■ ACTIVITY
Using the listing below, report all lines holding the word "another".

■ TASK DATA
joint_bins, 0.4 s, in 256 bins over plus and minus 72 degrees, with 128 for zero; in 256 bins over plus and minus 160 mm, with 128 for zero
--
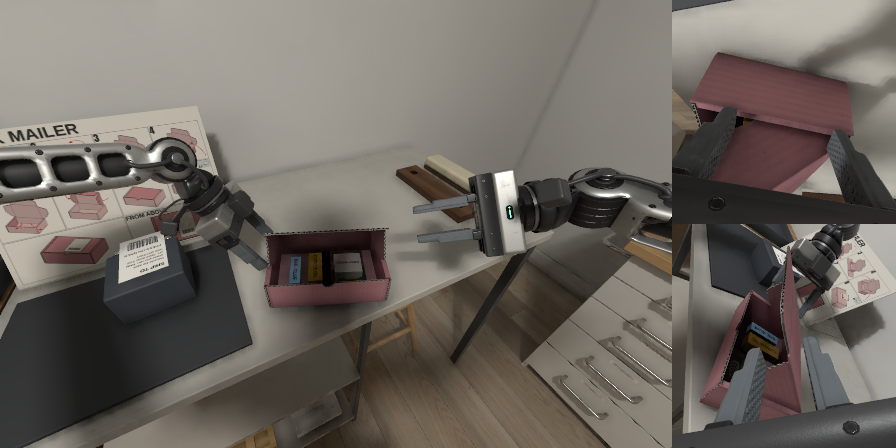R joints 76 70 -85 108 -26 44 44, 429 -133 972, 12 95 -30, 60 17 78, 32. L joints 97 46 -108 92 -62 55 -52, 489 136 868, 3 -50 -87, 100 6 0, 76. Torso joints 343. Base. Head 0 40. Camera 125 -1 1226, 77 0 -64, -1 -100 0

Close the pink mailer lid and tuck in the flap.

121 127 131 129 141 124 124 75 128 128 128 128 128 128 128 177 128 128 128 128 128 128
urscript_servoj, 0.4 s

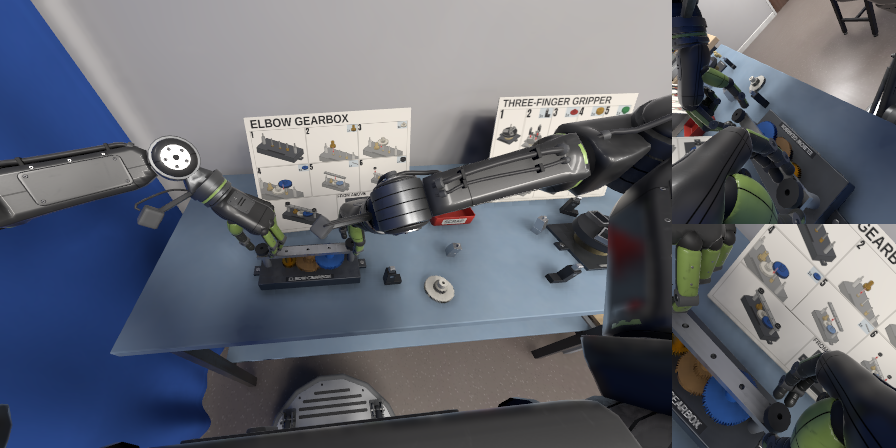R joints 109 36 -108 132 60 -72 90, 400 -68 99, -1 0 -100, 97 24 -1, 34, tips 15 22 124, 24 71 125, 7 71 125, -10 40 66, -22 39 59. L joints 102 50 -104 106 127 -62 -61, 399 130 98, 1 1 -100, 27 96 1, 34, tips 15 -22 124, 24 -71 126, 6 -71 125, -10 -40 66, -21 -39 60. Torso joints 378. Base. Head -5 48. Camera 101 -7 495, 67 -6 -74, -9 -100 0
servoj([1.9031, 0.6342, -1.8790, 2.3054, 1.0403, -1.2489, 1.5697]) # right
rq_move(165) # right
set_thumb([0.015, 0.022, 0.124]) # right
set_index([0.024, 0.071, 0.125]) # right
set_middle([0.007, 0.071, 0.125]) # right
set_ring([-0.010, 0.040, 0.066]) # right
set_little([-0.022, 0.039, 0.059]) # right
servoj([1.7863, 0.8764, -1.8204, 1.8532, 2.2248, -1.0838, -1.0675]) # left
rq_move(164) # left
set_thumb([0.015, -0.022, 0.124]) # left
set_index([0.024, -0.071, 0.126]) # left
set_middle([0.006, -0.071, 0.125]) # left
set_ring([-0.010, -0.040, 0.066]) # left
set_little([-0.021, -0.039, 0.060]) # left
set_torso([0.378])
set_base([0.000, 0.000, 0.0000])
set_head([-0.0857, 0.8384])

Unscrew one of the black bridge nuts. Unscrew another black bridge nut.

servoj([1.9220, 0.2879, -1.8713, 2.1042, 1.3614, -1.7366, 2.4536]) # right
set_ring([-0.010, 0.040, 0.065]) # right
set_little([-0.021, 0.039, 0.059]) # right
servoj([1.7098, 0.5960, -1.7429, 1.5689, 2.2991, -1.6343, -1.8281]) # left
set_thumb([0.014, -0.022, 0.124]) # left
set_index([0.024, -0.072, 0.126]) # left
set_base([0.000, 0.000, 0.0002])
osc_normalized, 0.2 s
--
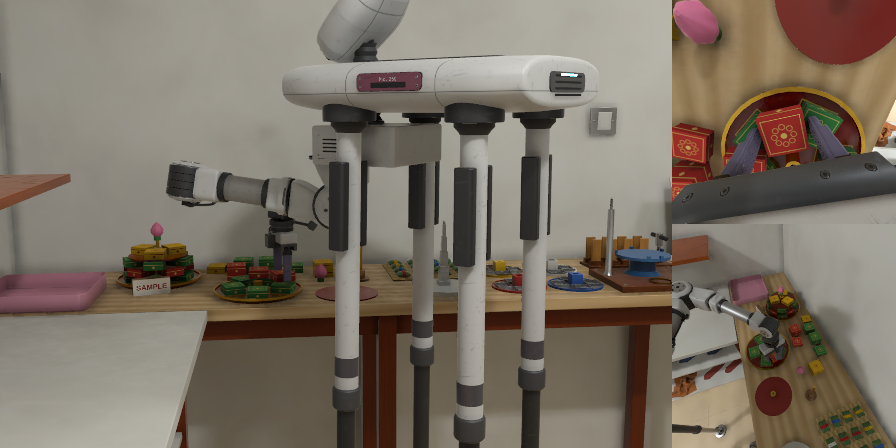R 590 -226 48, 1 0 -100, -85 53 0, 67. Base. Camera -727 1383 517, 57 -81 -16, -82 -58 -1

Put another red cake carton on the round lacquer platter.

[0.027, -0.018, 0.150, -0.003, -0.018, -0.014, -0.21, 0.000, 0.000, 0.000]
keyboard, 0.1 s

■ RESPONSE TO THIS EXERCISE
Unscrew one of the black bridge nuts. Unscrew another black bridge nut.
Put another red cake carton on the round lacquer platter.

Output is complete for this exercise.